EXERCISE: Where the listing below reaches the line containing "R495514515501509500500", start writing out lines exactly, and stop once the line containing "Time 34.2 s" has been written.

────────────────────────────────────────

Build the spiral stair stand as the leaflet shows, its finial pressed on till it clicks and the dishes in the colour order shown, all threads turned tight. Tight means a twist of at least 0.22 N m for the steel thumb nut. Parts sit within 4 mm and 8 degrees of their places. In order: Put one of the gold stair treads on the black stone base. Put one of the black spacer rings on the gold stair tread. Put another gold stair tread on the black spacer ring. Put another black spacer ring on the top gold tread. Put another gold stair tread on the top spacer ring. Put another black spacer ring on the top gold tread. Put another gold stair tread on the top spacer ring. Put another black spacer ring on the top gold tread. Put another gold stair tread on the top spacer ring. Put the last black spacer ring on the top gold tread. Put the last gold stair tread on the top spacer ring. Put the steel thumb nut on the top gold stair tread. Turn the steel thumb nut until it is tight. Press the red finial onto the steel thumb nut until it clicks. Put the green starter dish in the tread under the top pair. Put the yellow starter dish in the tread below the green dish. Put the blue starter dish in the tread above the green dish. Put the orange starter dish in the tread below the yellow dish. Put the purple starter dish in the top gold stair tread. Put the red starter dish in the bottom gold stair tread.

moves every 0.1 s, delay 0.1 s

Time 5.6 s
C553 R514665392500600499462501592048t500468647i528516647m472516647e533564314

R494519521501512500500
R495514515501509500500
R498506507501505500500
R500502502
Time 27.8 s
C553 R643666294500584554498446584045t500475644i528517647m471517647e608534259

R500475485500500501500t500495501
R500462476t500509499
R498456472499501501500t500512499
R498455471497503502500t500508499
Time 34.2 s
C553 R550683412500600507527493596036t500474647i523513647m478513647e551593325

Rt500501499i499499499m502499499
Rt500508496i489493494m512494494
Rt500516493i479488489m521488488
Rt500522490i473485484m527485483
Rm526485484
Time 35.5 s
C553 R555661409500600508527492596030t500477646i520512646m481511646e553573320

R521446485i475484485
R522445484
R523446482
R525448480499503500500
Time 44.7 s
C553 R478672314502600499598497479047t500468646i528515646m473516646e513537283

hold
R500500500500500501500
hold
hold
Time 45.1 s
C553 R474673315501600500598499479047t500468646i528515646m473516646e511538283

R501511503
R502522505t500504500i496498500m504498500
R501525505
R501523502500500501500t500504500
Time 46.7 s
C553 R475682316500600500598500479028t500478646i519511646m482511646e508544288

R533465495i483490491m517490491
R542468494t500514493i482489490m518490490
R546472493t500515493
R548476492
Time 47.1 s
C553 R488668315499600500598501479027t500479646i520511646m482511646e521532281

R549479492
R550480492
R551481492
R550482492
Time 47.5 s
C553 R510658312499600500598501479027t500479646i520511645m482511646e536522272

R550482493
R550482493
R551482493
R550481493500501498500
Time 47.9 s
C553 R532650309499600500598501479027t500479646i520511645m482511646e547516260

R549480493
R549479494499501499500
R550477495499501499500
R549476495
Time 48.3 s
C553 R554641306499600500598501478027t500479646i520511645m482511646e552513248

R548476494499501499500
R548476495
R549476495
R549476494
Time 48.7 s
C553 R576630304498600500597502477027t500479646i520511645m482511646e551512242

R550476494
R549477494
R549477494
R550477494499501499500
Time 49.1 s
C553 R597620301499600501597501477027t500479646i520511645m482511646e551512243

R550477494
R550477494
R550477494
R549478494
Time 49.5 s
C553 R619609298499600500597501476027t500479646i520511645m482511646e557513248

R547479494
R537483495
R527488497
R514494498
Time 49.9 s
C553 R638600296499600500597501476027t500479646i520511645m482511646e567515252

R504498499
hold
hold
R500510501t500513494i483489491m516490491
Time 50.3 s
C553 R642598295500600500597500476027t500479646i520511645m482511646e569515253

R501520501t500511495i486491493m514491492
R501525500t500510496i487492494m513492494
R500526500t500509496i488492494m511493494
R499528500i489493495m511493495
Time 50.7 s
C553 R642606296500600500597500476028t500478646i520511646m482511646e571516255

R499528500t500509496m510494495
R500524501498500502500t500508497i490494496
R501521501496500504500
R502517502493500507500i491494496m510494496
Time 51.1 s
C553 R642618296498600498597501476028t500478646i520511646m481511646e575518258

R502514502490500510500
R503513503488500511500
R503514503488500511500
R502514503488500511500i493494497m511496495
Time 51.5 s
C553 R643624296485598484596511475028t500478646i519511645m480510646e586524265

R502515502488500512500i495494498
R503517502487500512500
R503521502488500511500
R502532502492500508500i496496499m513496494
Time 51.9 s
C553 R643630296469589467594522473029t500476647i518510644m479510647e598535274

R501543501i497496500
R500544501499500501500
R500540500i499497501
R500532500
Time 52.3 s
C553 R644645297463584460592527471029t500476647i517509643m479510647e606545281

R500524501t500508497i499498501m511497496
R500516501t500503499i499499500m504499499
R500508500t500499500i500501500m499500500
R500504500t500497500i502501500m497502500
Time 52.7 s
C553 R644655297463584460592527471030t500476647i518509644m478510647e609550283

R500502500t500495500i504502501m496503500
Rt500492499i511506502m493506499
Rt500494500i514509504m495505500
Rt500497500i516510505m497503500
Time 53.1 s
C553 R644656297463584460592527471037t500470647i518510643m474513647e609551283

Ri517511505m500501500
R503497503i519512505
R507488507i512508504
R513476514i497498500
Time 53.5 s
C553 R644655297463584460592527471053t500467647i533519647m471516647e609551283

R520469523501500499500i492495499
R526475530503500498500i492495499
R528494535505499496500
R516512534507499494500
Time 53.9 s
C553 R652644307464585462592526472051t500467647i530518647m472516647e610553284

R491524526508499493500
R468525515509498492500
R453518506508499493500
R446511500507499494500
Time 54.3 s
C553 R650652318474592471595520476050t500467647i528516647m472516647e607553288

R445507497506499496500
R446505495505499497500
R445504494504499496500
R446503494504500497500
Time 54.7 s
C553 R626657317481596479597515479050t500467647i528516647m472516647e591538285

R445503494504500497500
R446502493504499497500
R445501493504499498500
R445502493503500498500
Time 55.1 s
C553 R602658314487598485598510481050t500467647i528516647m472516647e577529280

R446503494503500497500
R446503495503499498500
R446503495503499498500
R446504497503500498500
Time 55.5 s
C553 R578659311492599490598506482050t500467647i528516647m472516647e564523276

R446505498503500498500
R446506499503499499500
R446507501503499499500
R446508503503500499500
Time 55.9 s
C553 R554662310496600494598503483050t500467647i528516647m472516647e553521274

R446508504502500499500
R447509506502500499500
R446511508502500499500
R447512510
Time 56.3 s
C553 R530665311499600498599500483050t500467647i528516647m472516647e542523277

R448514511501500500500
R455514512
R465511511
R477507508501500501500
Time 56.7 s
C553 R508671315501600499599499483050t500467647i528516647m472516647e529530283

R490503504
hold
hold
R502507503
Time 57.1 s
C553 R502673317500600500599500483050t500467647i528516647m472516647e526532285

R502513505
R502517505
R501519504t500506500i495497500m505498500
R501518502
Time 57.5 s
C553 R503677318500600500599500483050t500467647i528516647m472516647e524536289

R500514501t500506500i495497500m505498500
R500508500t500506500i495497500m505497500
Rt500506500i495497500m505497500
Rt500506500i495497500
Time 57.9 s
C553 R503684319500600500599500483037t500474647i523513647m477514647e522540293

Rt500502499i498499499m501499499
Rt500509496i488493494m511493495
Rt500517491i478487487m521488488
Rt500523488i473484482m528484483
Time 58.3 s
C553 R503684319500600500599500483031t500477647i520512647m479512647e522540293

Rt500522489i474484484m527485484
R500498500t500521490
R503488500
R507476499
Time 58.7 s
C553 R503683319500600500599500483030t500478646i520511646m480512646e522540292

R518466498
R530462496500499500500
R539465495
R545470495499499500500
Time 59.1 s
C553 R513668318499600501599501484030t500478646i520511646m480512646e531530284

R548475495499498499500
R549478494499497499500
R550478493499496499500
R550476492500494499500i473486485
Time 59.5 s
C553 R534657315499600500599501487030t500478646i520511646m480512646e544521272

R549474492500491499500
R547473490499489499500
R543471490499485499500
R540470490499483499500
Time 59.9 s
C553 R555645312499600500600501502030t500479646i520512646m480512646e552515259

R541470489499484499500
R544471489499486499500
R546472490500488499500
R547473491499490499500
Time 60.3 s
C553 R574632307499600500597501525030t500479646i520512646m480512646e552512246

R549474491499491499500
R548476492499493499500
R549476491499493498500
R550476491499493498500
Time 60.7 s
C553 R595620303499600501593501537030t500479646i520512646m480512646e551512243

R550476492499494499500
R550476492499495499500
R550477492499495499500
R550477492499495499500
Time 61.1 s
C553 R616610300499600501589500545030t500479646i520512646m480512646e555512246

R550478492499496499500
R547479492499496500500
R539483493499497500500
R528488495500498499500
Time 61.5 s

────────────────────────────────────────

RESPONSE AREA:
R495514515501509500500
R498506507501505500500
R500502502
Time 27.8 s
C553 R643666294500584554498446584045t500475644i528517647m471517647e608534259

R500475485500500501500t500495501
R500462476t500509499
R498456472499501501500t500512499
R498455471497503502500t500508499
Time 34.2 s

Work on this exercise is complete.